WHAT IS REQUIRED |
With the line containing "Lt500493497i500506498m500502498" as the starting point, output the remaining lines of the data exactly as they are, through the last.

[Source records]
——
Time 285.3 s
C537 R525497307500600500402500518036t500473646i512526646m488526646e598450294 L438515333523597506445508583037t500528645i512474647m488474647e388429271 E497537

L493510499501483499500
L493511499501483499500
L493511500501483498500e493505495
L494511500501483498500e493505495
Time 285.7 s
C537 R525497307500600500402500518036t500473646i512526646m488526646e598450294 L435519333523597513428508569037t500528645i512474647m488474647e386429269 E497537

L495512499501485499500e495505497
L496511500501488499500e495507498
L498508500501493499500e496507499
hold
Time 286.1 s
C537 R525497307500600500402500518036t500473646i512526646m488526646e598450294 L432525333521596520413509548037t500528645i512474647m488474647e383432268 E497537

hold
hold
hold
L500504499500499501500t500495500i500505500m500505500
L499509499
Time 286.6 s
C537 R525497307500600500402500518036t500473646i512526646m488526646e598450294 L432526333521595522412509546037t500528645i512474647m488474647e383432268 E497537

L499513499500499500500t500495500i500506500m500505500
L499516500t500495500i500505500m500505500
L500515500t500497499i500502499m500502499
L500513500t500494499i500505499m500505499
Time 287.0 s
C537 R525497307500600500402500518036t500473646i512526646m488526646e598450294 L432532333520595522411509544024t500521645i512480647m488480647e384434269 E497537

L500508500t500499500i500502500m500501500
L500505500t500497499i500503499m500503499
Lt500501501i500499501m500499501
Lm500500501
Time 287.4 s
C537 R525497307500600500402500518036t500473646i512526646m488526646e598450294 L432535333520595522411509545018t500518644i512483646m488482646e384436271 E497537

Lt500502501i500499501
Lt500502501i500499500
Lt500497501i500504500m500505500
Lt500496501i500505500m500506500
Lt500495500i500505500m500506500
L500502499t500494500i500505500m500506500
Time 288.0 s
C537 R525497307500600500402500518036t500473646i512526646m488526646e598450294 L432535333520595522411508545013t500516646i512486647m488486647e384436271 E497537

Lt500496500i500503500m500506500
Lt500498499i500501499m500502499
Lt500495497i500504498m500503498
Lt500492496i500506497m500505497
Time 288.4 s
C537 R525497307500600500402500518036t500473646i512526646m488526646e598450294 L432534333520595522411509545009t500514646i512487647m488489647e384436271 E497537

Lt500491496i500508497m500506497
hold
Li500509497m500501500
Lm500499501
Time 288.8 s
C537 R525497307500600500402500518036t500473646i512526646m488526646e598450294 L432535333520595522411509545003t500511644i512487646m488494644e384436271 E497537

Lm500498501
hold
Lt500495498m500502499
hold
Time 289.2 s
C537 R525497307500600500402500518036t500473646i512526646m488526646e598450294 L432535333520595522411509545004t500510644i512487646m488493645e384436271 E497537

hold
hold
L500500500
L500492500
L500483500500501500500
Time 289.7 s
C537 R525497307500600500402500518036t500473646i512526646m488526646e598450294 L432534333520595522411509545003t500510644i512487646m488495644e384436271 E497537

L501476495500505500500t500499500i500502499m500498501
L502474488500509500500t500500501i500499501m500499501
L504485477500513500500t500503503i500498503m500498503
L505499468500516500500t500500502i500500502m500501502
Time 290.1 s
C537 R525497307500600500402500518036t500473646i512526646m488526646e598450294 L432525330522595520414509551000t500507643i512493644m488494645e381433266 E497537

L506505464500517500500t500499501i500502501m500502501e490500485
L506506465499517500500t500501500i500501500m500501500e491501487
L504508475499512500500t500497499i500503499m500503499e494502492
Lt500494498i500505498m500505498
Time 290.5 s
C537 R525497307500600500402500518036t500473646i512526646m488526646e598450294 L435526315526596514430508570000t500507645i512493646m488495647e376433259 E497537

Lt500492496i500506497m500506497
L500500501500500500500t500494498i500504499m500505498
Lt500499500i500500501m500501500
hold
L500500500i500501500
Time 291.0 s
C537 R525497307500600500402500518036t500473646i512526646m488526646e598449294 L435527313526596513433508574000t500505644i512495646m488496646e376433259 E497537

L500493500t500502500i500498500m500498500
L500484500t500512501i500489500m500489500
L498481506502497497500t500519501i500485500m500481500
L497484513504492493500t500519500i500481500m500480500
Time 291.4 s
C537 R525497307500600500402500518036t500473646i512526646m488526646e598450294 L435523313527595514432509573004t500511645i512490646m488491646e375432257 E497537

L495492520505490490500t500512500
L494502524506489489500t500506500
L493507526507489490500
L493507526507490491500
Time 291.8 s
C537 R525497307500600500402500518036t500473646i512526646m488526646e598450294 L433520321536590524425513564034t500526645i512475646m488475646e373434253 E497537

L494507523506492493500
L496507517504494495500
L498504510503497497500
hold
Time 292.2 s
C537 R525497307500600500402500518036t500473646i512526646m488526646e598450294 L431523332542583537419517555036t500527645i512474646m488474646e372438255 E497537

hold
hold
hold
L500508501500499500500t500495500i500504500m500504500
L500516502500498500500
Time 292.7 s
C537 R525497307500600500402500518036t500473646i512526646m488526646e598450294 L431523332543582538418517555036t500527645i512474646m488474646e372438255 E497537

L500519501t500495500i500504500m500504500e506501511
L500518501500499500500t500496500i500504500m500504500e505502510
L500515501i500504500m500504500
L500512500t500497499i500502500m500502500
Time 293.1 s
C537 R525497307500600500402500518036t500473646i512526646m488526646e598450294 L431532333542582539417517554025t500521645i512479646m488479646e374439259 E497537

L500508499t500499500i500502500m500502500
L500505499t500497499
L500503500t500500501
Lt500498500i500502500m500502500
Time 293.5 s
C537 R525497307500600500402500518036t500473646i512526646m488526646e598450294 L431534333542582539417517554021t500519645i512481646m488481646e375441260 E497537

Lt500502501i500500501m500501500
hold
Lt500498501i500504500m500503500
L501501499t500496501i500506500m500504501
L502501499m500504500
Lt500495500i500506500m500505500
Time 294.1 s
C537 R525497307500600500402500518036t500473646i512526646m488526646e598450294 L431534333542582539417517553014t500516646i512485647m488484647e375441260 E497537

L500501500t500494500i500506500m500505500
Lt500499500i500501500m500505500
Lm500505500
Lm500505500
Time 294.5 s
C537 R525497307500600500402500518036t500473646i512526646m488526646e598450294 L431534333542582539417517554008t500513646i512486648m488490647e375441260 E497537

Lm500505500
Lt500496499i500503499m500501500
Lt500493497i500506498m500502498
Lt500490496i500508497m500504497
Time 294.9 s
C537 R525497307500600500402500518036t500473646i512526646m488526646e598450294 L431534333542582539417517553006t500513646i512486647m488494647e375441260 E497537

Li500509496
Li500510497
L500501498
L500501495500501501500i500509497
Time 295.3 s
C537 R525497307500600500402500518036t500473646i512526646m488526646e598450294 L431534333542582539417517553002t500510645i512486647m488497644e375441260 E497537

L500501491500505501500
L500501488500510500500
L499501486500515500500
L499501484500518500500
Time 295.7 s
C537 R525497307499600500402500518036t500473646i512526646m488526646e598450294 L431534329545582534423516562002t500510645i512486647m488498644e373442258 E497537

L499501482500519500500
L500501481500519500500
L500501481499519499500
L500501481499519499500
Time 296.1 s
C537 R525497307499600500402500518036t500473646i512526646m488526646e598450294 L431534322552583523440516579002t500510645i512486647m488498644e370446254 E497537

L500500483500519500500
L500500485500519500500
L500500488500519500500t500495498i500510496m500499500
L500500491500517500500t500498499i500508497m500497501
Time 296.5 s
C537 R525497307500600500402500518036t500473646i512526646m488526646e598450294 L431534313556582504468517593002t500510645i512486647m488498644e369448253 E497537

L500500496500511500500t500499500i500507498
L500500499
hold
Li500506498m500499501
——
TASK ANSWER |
Lt500493497i500506498m500502498
Lt500490496i500508497m500504497
Time 294.9 s
C537 R525497307500600500402500518036t500473646i512526646m488526646e598450294 L431534333542582539417517553006t500513646i512486647m488494647e375441260 E497537

Li500509496
Li500510497
L500501498
L500501495500501501500i500509497
Time 295.3 s
C537 R525497307500600500402500518036t500473646i512526646m488526646e598450294 L431534333542582539417517553002t500510645i512486647m488497644e375441260 E497537

L500501491500505501500
L500501488500510500500
L499501486500515500500
L499501484500518500500
Time 295.7 s
C537 R525497307499600500402500518036t500473646i512526646m488526646e598450294 L431534329545582534423516562002t500510645i512486647m488498644e373442258 E497537

L499501482500519500500
L500501481500519500500
L500501481499519499500
L500501481499519499500
Time 296.1 s
C537 R525497307499600500402500518036t500473646i512526646m488526646e598450294 L431534322552583523440516579002t500510645i512486647m488498644e370446254 E497537

L500500483500519500500
L500500485500519500500
L500500488500519500500t500495498i500510496m500499500
L500500491500517500500t500498499i500508497m500497501
Time 296.5 s
C537 R525497307500600500402500518036t500473646i512526646m488526646e598450294 L431534313556582504468517593002t500510645i512486647m488498644e369448253 E497537

L500500496500511500500t500499500i500507498
L500500499
hold
Li500506498m500499501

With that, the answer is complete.